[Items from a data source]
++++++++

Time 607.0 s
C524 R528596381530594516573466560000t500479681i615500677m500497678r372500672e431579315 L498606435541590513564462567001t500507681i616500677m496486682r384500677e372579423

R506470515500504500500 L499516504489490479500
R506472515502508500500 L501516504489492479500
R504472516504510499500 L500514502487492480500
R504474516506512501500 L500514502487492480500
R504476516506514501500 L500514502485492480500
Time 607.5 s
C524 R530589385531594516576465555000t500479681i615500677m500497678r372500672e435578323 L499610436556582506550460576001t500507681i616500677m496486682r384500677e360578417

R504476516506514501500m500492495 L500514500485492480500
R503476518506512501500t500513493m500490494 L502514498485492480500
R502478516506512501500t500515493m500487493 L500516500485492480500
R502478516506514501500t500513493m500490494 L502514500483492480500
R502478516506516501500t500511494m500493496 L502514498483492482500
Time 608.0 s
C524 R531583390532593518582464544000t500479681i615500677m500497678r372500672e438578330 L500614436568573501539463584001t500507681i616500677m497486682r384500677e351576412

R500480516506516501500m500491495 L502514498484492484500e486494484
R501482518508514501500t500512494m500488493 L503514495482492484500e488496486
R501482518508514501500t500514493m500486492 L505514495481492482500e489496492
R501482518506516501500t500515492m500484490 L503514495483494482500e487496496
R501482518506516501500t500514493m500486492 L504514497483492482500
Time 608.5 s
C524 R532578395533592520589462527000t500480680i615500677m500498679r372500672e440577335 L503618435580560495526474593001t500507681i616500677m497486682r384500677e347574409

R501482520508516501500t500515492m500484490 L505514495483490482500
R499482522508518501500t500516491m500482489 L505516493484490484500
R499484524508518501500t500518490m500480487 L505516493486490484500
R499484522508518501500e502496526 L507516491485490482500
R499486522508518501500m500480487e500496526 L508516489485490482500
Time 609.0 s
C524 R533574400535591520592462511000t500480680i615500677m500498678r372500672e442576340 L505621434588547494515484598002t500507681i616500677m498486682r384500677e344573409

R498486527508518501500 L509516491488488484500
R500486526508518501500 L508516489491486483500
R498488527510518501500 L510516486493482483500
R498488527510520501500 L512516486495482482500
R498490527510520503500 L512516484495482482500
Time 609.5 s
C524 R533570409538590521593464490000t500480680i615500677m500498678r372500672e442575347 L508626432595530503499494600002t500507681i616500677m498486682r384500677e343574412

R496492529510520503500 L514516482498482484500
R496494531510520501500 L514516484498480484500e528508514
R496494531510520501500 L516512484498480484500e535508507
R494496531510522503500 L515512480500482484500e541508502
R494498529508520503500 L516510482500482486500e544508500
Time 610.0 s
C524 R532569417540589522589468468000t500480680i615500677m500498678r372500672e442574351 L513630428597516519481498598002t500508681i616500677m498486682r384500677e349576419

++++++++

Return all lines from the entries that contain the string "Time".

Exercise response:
Time 607.0 s
Time 607.5 s
Time 608.0 s
Time 608.5 s
Time 609.0 s
Time 609.5 s
Time 610.0 s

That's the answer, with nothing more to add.